The won rose to the highest level in more than a week after South Korea’s gross domestic product increased the most in two years, beating forecasts. Government bonds gained, pushing the five-year yield to a two-week low.
Asia’s fourth-largest economy expanded 0.9 percent in the first quarter from the previous three months, when it grew 0.3 percent, the Bank of Korea said today. That exceeded the 0.7 percent median estimate of 15 economists in a Bloomberg News survey. The Kospi index advanced to a three-week high as investors bought more constituent shares, exchange data show.

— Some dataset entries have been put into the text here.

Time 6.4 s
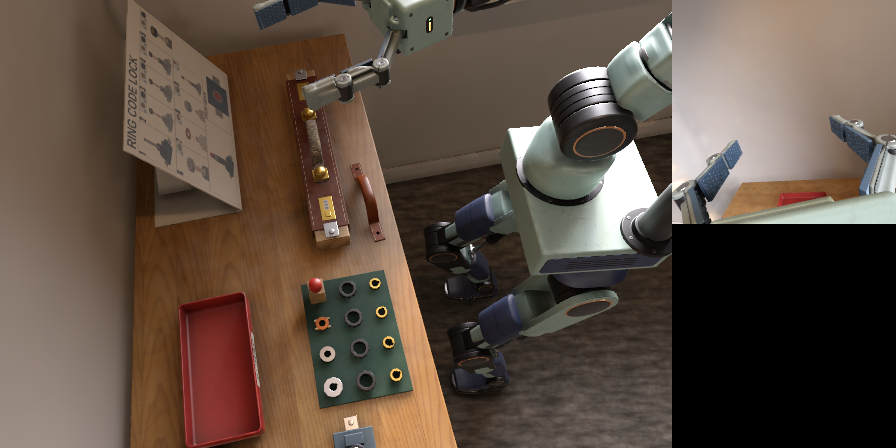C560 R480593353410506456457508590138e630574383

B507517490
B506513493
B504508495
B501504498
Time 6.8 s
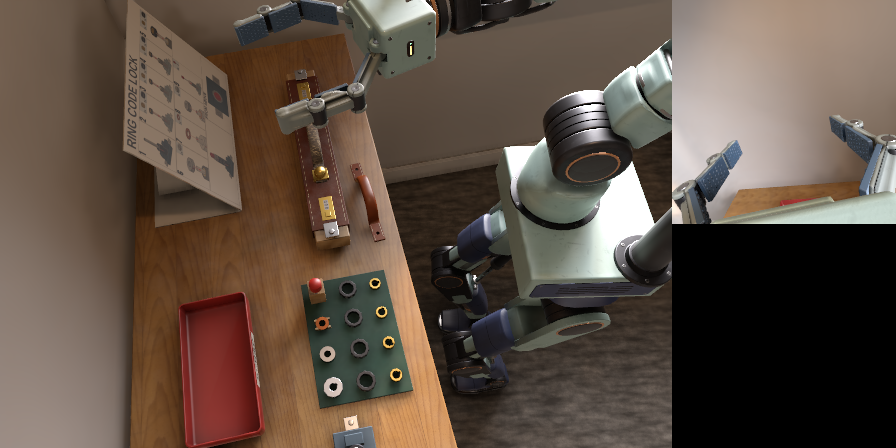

The won climbed 0.5 percent to 1,112.14 per dollar in Seoul, according to data compiled by Bloomberg. It touched 1,111.24, the strongest level since April 17. One-month implied volatility, a measure of expected moves in the exchange rate used to price options, dropped 35 basis points, or 0.35 percentage point, to 7.45 percent.
“Sentiment is bolstered by the better-than-expected GDP data, providing some impetus to the won,” said Hong Seok Chan, a Seoul-based currency analyst at Daishin Economic Research Institute. “Still, it seems to be hard for the won to break through the 1,110 level amid concern the government may step in to prevent rapid gains given the yen’s weakness.”
A slide in the yen has only started to affect the South Korean economy, central bank Governor Kim Choong Soo said yesterday, adding that policy makers are closely looking at the Japanese currency’s movement. The strong won and the weak yen are still concerns, according to Lee Won Hee, chief financial officer at Hyundai Motor Co., which today reported a 15 percent drop in net income for the first quarter.
The Japanese currency fell 13 percent against the dollar this year, while the won dropped 4.2 percent per dollar and climbed 10 percent against the yen, according to data compiled by Bloomberg.
The yield on the 2.75 percent government bonds due March 2018 fell six basis points to 2.62 percent, the lowest since April 10, according to prices from Korea Exchange Inc.